Is str ~ regex the root of all evil, or the leaf of all good?

Thu Feb 19 04:14:00 PST 2009

Andrei Alexandrescu wrote:
> I'm almost done rewriting the regular expression engine, and some pretty 
> interesting things have transpired.
> 
> First, I separated the engine into two parts, one that is the actual 
> regular expression engine, and the other that is the state of the match 
> with some particular input. The previous code combined the two into a 
> huge class. The engine (written by Walter) translates the regex string 
> into a bytecode-compiled form. Given that there is a deterministic 
> correspondence between the regex string and the bytecode, the Regex 
> engine object is in fact invariant and cached by the implementation. 
> Caching makes for significant time savings even if e.g. the user 
> repeatedly creates a regular expression engine in a loop.
> 
> In contrast, the match state depends on the input string. I defined it 
> to implement the range interface, so you can either inspect it directly 
> or iterate it for all matches (if the "g" option was passed to the engine).
> 
> The new codebase works with char, wchar, and dchar and any random-access 
> range as input (forward ranges to come, and at some point in the future 
> input ranges as well).

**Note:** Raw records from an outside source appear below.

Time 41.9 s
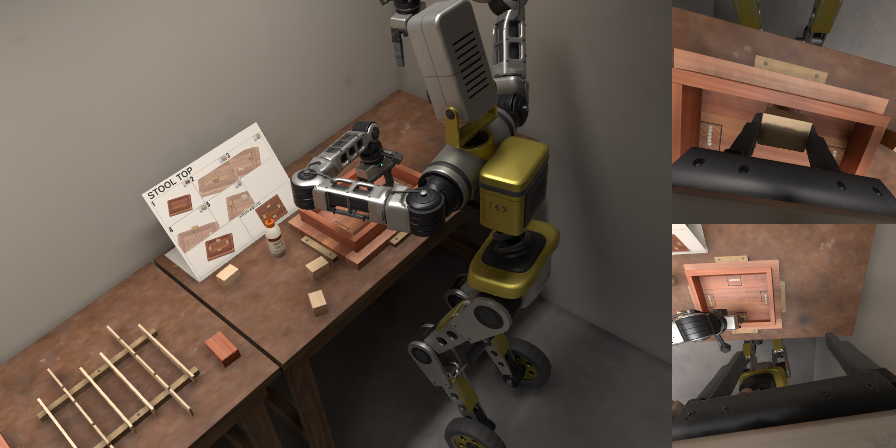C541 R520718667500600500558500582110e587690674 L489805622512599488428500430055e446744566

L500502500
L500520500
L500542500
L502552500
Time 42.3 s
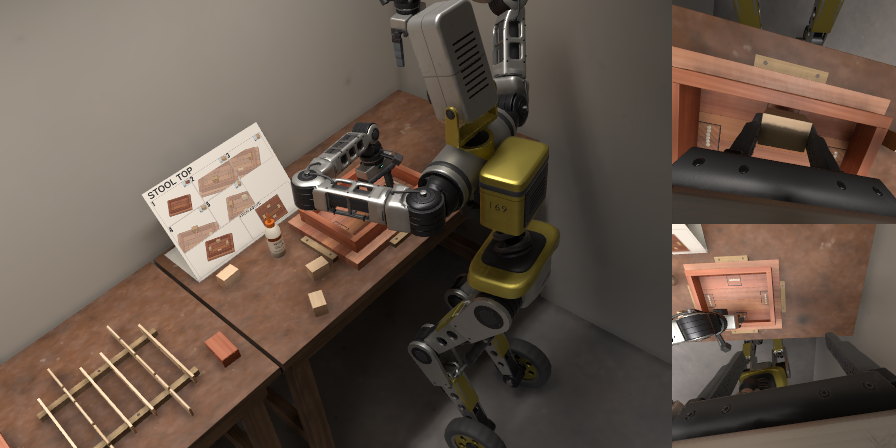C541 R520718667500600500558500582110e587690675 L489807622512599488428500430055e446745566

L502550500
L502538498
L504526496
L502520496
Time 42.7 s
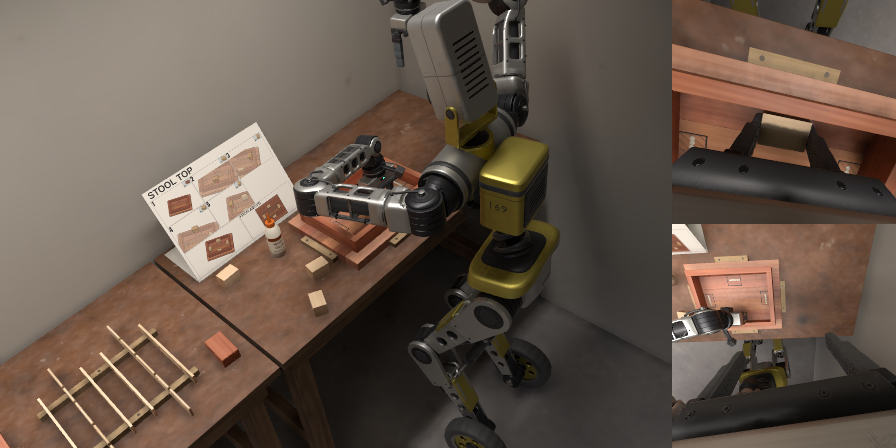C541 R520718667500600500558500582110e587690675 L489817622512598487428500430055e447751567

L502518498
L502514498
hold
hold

In spite of the added flexibility, the code size 
> has shrunk from 3396 lines to 2912 lines. I plan to add support for 
> binary data (e.g. ubyte - handling binary file formats can benefit a LOT 
> from regexes) and also, probably unprecedented, support for arbitrary 
> types such as integers, floating point numbers, structs, what have you. 
> any type that supports comparison and ranges is a good candidate for 
> regular expression matching. I'm not sure how regular expression 
> matching can be harnessed e.g. over arrays of int, but I suspect some 
> pretty cool applications are just around the corner. We can introduce 
> that generalization without adding complexity and there is nothing in 
> principle opposed to it.
> 
> The interface is very simple, mainly consisting of the functions 
> regex(), match(), and sub(), e.g.
> 
> foreach (e; match("abracazoo", regex("a[b-e]", "g")))
>     writeln(e.pre, e.hit, e.post);
> auto s = sub("abracazoo", regex("a([b-e])", "g"), "A$1");
> 
> Two other syntactic options are available:
> 
> "abracazoo".match(regex("a[b-e]", "g")))
> "abracazoo".match("a[b-e]", "g")
> 
> I could have made match a member of regex:
> 
> regex("a[b-e]", "g")).match("abracazoo")
> 
> but most regex code I've seen mentions the string first and the regex 
> second. So I dropped that idea.
> 
> Now, match() is likely to be called very often so I'm considering:
> 
> foreach (e; "abracazoo" ~ regex("a[b-e]", "g"))
>     writeln(e);
> 
> In general I'm weary of unwitting operator overloading, but I think this 
> case is more justified than others. Thoughts?
> 
> 
> Andrei

I agree with the comments against ~.
I believe this Perl6 document is a must-read:

http://dev.perl.org/perl6/doc/design/apo/A05.html

There are some excellent observations there, especially near the 
beginning. By separating the engine from the state of the match, you 
open the possibilty of subsequently providing cleaner regex syntax.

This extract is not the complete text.